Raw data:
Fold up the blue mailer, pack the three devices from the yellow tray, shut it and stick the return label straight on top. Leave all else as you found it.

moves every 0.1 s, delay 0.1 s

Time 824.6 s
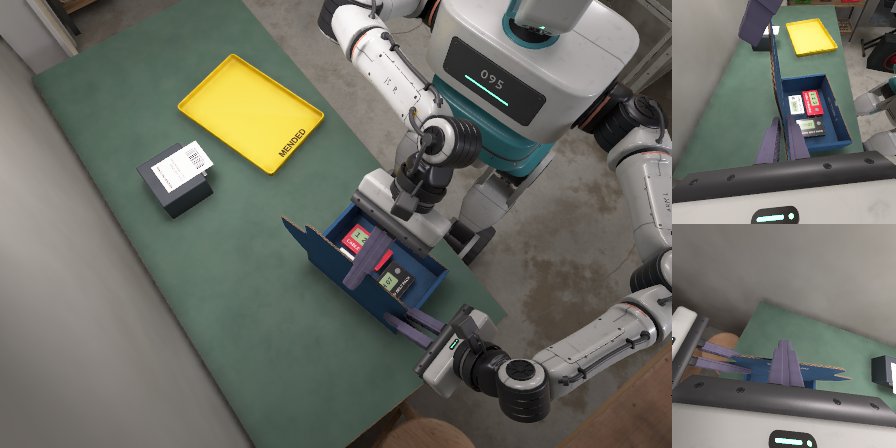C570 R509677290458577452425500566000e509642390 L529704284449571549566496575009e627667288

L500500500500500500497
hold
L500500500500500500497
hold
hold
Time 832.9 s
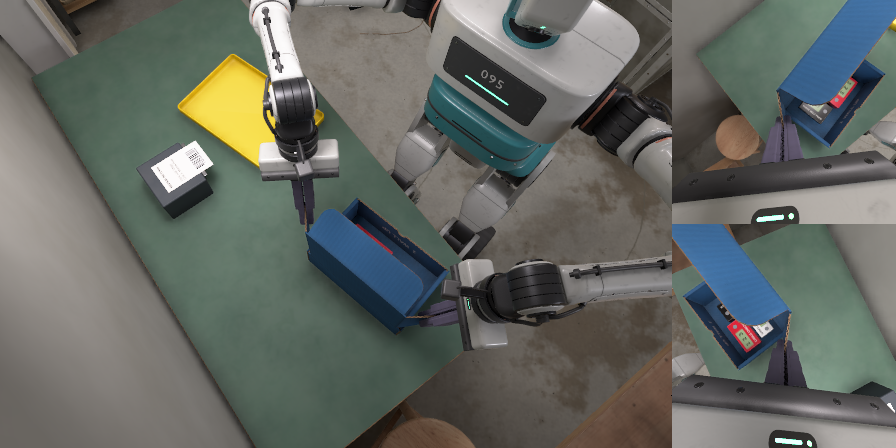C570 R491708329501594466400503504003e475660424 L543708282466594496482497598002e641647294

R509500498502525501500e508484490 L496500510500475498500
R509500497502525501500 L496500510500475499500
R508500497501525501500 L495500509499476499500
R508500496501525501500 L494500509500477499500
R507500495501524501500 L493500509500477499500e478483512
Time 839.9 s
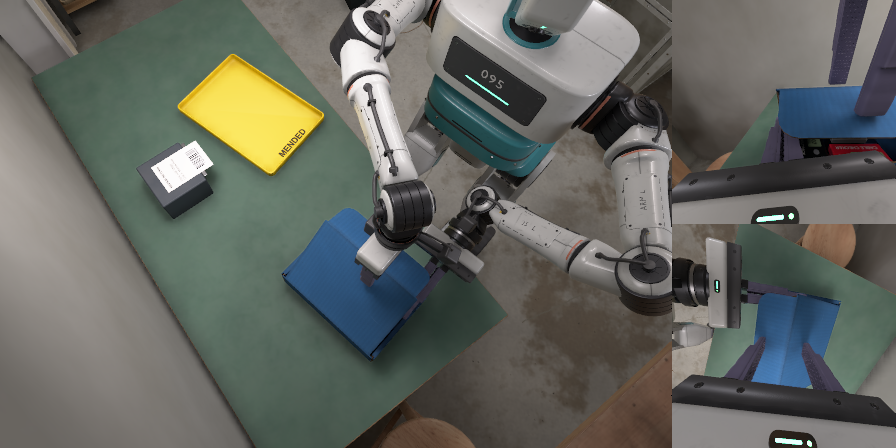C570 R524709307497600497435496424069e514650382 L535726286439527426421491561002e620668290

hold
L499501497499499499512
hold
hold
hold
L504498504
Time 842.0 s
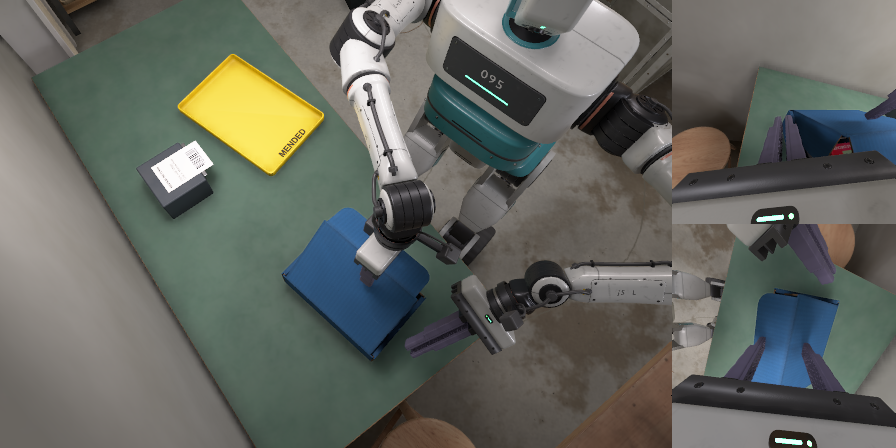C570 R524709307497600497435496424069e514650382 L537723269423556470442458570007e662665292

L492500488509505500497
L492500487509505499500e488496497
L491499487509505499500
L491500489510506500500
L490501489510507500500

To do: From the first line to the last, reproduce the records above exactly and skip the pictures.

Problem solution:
Fold up the blue mailer, pack the three devices from the yellow tray, shut it and stick the return label straight on top. Leave all else as you found it.

moves every 0.1 s, delay 0.1 s

Time 824.6 s
C570 R509677290458577452425500566000e509642390 L529704284449571549566496575009e627667288

L500500500500500500497
hold
L500500500500500500497
hold
hold
Time 832.9 s
C570 R491708329501594466400503504003e475660424 L543708282466594496482497598002e641647294

R509500498502525501500e508484490 L496500510500475498500
R509500497502525501500 L496500510500475499500
R508500497501525501500 L495500509499476499500
R508500496501525501500 L494500509500477499500
R507500495501524501500 L493500509500477499500e478483512
Time 839.9 s
C570 R524709307497600497435496424069e514650382 L535726286439527426421491561002e620668290

hold
L499501497499499499512
hold
hold
hold
L504498504
Time 842.0 s
C570 R524709307497600497435496424069e514650382 L537723269423556470442458570007e662665292

L492500488509505500497
L492500487509505499500e488496497
L491499487509505499500
L491500489510506500500
L490501489510507500500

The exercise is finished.